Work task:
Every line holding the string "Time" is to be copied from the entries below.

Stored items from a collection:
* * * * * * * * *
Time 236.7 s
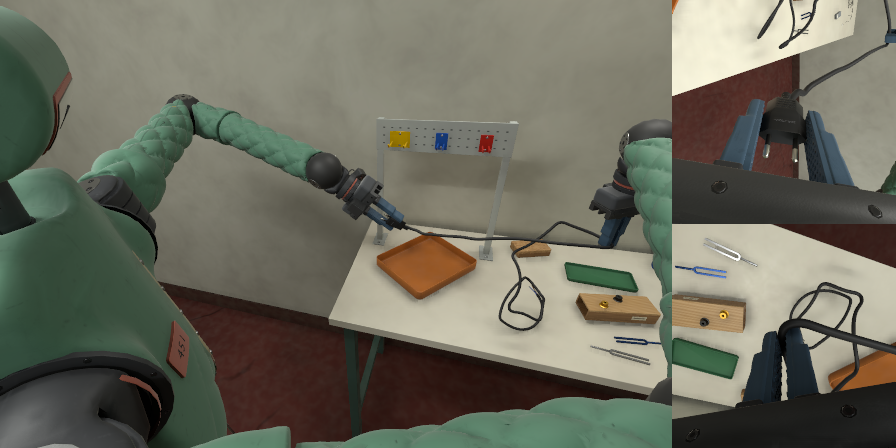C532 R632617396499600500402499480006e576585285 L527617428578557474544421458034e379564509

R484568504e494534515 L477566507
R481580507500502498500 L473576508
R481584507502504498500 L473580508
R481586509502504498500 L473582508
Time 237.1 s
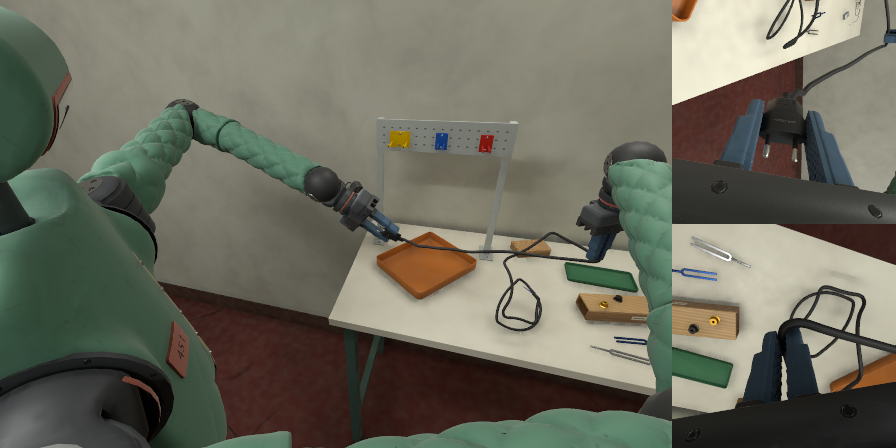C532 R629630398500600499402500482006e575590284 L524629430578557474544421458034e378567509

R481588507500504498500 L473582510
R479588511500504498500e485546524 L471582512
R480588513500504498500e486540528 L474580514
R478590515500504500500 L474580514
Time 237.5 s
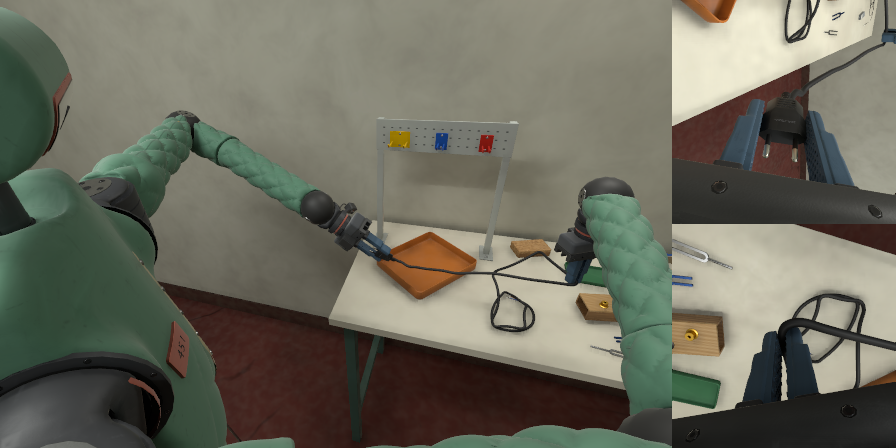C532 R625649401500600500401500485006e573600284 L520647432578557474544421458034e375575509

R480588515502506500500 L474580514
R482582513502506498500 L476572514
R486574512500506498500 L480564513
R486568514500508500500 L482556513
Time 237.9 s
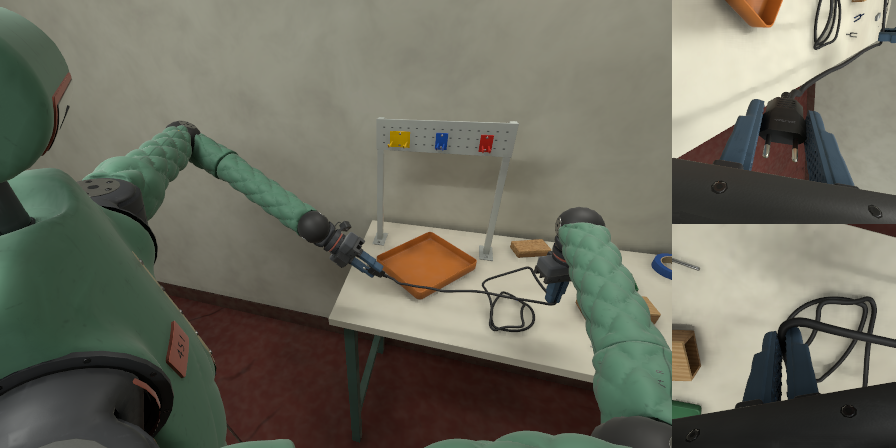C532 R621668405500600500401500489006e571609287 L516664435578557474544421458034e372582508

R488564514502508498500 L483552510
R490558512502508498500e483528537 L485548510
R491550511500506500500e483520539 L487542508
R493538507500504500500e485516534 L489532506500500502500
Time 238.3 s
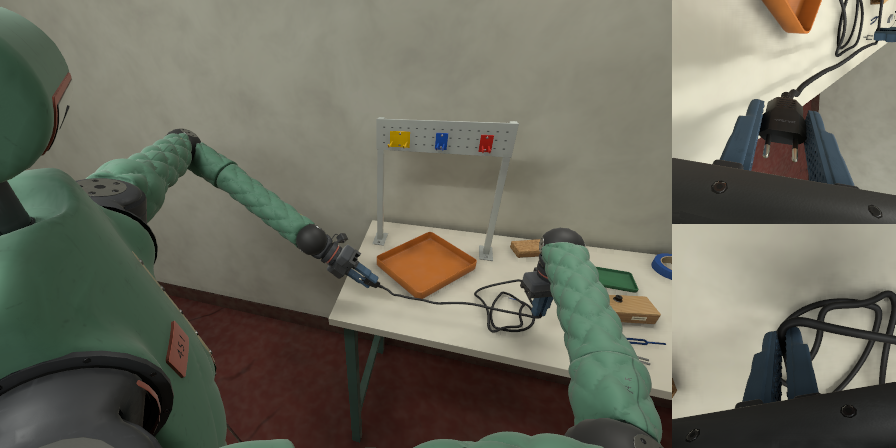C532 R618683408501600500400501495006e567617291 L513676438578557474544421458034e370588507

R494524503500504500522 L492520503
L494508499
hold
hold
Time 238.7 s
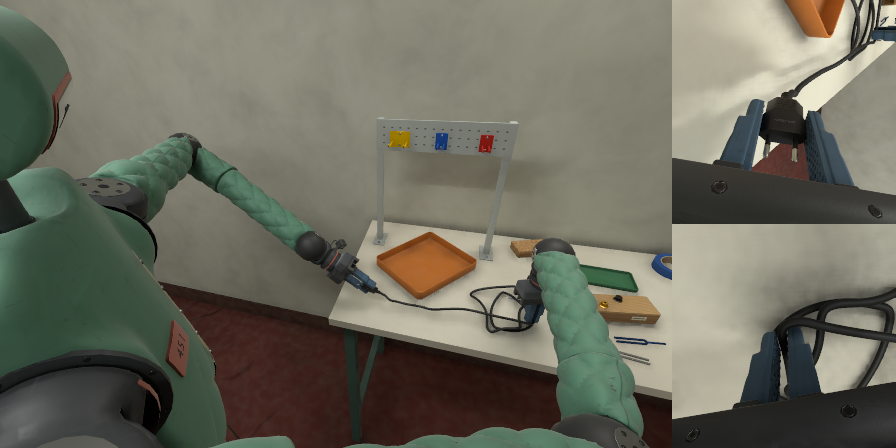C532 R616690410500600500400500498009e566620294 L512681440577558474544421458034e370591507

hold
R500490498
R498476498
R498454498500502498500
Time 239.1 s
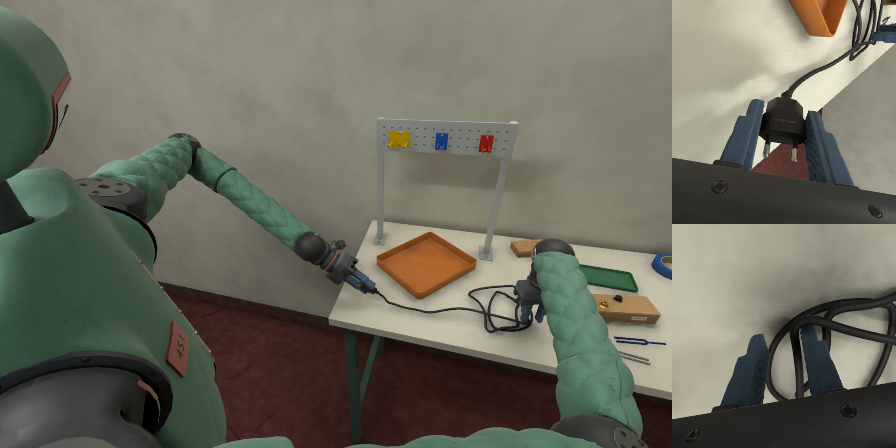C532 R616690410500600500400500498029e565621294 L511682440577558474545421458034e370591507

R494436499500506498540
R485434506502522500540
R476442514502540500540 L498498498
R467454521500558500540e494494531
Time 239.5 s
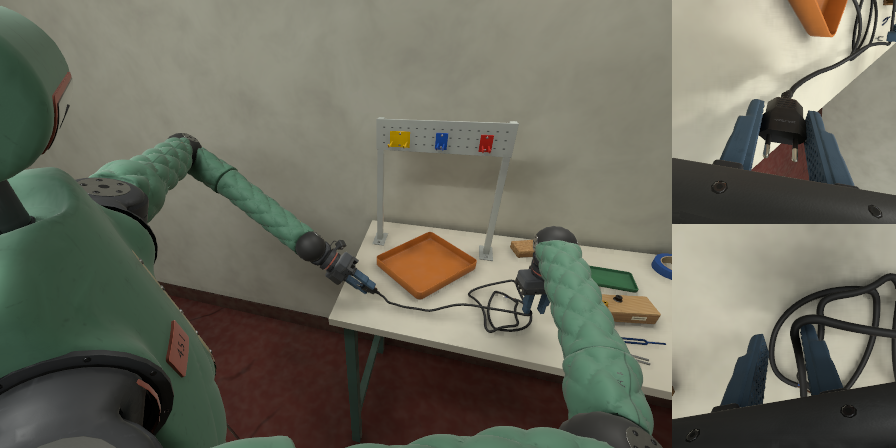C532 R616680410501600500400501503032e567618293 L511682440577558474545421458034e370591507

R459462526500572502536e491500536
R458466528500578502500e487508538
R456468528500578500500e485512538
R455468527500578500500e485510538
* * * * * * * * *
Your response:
Time 236.7 s
Time 237.1 s
Time 237.5 s
Time 237.9 s
Time 238.3 s
Time 238.7 s
Time 239.1 s
Time 239.5 s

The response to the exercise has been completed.